A discografia da cantora é composta por 11 títulos. Apesar da diversidade de compositores e estilos, o nome de Leila até hoje é associado à Bossa Nova graças ao paparicados ‘‘Benção Bossa Nova’’ (89) e ‘‘Isso é Bossa Nova’’ (94). Um fator positivo: Leila soube sempre alternar discos elaborados (‘‘Catavento e Girassol’’, de 96, até então continua sendo o melhor de todos) com outros que trazem um certo frescor popular (como ‘‘Coisas do Brasil’’, de 93).

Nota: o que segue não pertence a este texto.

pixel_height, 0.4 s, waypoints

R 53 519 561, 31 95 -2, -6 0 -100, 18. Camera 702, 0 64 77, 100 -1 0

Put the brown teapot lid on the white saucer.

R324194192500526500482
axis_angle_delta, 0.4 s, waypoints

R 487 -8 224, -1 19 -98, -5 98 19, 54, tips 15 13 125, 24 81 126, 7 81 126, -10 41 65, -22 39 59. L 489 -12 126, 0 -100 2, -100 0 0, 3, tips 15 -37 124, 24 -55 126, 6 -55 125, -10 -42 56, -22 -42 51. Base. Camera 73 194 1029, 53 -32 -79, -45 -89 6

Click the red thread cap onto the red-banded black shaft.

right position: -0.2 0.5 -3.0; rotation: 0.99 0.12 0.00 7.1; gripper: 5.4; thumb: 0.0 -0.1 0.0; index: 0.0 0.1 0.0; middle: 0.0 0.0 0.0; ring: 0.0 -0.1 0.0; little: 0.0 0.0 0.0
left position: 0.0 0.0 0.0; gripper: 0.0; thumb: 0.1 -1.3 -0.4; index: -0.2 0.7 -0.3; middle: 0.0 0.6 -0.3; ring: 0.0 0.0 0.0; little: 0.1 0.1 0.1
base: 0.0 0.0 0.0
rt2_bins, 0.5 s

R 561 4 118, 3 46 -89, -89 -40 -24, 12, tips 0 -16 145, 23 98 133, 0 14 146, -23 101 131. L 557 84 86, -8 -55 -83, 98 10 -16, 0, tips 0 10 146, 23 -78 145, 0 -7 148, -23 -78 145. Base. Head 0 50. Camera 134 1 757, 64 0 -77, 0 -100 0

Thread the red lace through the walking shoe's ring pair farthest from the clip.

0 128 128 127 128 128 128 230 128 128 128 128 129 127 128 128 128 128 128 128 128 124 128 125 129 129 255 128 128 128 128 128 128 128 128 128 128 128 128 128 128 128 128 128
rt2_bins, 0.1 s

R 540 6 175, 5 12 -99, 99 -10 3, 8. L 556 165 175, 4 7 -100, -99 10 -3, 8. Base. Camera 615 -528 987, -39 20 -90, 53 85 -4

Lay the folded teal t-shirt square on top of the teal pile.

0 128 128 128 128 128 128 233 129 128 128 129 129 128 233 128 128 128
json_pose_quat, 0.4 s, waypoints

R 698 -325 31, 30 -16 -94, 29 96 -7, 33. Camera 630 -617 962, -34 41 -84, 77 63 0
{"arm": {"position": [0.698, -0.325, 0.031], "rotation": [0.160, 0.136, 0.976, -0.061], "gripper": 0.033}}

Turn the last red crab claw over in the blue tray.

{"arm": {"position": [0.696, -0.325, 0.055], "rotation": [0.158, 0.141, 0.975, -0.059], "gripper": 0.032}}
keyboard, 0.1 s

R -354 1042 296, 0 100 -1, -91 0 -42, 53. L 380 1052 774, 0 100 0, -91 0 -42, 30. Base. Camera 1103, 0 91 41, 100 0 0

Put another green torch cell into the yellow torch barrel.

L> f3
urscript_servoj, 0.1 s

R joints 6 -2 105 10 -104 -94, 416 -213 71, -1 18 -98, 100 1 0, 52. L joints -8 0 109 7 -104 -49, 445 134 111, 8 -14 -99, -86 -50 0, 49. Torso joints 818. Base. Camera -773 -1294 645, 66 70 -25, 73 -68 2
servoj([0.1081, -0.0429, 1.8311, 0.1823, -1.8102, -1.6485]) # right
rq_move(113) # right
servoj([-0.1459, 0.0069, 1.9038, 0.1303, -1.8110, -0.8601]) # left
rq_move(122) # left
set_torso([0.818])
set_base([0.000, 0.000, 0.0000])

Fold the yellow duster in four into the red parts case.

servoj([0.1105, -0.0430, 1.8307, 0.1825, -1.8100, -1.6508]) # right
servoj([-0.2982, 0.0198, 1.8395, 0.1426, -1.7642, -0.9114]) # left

O novo CD, ‘‘Mais Coisas do Brasil’’, tende a ser um trabalho convencional, feito para agradar gregos e baianos. No entanto, é bom frisar: Leila Pinheiro nunca abriu brechas para discos comercialescos, popularescos, oportunistas. ‘‘Mais coisas...’’ é, digamos assim, agradável, prático, cotidiano e útil. ‘‘Quis com esse disco fazer uma celebração aos 21 anos de carreira e também marcar meu retorno à Universal’’, explica a cantora.
Com a gravadora, ex-Polygram ,firmou contrato para cinco discos. Um dos motivos de empolgação da cantora está na gravação do DVD simultaneamente lançado com o disco. ‘‘Não sou uma cantora de clipes. Se é que tenho um lado atriz ele se revela mesmo é no palco’’, argumenta. Em duas décadas e pouco, o balanço que Leila faz é positivo. ‘‘Tem sido dificílimo, mas extremamente prazeroso. Era para eu ser médica e nunca duvidei de que dei o passo certo ao optar pela música. Sou e sempre fui feliz com a minha escolha’’, orgulha-se. É isso aí!
Serviço
‘‘Mais Coisas do Brasil’’, show com a cantora Leila Pinheiro. Hoje, a partir das 20h30,no Recinto José Garcia Molina, no Parque de Exposição Ney Braga, em Londrina. Somente para convidados especiais. O espetáculo faz parte do projeto ‘‘Royal Golf in Concert’’ promovido pela Teixeira & Holzzman Empreendimentos Imobiliários.